If we go ahead and break the social contract then I’m not sure where we end up. Very short-term thinking.
This entire article seems to be designed to get people angry at pensioners, which it seems to be achieving in this thread.
It says the gap in the amount the Government spends on pensioners compared to children is £12,605. And spending per pensioner now stands at £30,591.
The primary cause of this gap, as presented in the article, is the state pension and in particular the triple lock, which apparently allows pensioners to live like kings while eating swans and spitting on the poor all day; but the stated difference in spending is £12,605 per year while the full state pension is only £11,973 per year. Even adding a three hundred quid winter fuel payment doesn’t reach the level of the supposed gap, let alone add up to the £30,591 claimed spending per pensioner.
The only other government spending on pensioners brought up in the article is free travel, perhaps suggesting that pensioners are using eighteen grand of free travel on average. Substantially more than the full state pension itself.
Clearly the state pension is not the cause of the £30,591 spending, unless the administration of the pension is grossly inefficient. People are being prompted to blame another section of the population for their own financial difficulties (in true Marxist style), and being prompted to destroy the state pension which they may regret some day when they themselves get older; and at under twelve thousand pounds it is still only a very basic income.

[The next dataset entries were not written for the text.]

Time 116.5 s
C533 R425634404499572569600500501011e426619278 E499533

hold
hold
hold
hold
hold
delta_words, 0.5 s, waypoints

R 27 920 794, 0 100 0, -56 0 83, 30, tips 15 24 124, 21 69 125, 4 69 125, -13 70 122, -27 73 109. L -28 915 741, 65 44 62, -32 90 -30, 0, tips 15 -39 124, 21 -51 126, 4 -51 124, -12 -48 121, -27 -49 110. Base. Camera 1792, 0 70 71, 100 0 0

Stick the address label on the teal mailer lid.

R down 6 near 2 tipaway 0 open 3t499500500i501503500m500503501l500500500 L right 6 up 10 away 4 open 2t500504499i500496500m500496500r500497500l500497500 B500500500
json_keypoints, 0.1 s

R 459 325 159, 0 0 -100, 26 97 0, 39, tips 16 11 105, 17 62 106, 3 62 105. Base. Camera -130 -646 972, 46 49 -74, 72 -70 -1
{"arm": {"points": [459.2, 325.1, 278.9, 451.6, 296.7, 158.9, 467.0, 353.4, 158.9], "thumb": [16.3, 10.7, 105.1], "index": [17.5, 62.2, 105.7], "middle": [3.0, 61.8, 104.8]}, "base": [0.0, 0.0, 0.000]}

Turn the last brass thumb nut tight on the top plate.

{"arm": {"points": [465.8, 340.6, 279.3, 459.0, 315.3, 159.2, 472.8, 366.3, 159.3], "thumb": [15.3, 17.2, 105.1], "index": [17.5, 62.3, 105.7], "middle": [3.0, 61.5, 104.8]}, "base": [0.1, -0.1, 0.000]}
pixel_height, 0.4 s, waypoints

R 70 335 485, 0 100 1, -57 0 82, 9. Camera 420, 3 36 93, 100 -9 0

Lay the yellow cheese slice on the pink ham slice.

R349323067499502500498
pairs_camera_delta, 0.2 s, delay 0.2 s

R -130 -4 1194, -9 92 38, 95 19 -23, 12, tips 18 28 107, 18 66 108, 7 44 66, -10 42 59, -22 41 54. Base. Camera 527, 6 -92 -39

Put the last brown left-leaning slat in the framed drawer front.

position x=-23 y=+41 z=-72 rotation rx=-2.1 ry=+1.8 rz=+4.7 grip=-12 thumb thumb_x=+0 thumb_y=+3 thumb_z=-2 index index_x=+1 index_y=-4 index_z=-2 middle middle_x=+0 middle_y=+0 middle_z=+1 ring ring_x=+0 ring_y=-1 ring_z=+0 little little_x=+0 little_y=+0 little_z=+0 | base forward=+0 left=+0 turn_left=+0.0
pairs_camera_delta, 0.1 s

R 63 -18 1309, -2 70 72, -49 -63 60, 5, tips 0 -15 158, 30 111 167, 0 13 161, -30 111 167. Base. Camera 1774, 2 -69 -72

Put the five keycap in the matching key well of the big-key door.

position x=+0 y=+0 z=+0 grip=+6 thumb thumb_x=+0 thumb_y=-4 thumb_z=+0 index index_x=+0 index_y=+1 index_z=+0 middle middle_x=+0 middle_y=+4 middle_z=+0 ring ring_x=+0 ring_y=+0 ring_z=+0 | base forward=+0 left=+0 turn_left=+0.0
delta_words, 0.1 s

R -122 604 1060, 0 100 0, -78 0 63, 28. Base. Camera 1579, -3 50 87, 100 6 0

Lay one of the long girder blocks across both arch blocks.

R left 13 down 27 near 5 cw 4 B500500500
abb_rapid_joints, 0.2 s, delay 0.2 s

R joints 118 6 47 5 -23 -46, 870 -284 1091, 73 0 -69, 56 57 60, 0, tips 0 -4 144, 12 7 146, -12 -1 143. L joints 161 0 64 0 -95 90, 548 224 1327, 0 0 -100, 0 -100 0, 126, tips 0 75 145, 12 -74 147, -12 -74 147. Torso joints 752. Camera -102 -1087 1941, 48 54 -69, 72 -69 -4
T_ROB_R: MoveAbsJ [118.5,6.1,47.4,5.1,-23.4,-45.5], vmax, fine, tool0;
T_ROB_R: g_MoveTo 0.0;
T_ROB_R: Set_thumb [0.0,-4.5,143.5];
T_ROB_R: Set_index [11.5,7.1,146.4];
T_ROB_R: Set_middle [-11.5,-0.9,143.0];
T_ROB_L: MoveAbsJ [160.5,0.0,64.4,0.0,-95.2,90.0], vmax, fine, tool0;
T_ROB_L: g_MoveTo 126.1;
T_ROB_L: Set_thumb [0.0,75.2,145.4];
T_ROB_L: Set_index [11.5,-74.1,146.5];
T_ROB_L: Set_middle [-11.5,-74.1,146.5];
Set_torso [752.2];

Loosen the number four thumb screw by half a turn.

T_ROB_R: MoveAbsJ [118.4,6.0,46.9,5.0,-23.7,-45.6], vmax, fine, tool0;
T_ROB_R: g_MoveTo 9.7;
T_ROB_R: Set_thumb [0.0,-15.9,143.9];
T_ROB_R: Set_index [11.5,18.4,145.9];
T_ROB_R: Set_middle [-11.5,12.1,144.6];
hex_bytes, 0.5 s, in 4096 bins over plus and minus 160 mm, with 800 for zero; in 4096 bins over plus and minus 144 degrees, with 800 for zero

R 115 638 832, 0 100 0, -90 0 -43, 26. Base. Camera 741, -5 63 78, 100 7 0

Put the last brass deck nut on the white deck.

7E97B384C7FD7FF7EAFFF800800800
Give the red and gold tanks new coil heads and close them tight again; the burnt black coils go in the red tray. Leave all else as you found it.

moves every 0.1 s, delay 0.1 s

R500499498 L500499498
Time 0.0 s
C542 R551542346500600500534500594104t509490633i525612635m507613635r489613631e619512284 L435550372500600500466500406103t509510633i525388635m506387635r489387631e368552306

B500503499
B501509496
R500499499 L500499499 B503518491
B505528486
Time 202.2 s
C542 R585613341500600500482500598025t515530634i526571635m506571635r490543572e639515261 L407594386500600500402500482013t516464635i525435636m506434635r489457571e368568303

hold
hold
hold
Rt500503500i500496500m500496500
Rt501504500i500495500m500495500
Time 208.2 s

This is one thing that really bothers me. Some pensioner with with a bus pass, free tv licence, cold weather heating allowances and excempt from bedroom tax gets all this support while young people and young families struggle on.
Im working overtime on weekends to subsidise my retired neighbours who simply don’t want to downsize.
What a load of bash the elderly bile is coming out here, the government cannot get rid the triple lock as too many pensioners have no other source of income. Poverty would go of the scale, and hospitals would overflow, significantly more than are already. it wont be a great look for whoever is PM..the state pension is miserly anyway, compared to civilised countries, at about £12k … how many here could live off that?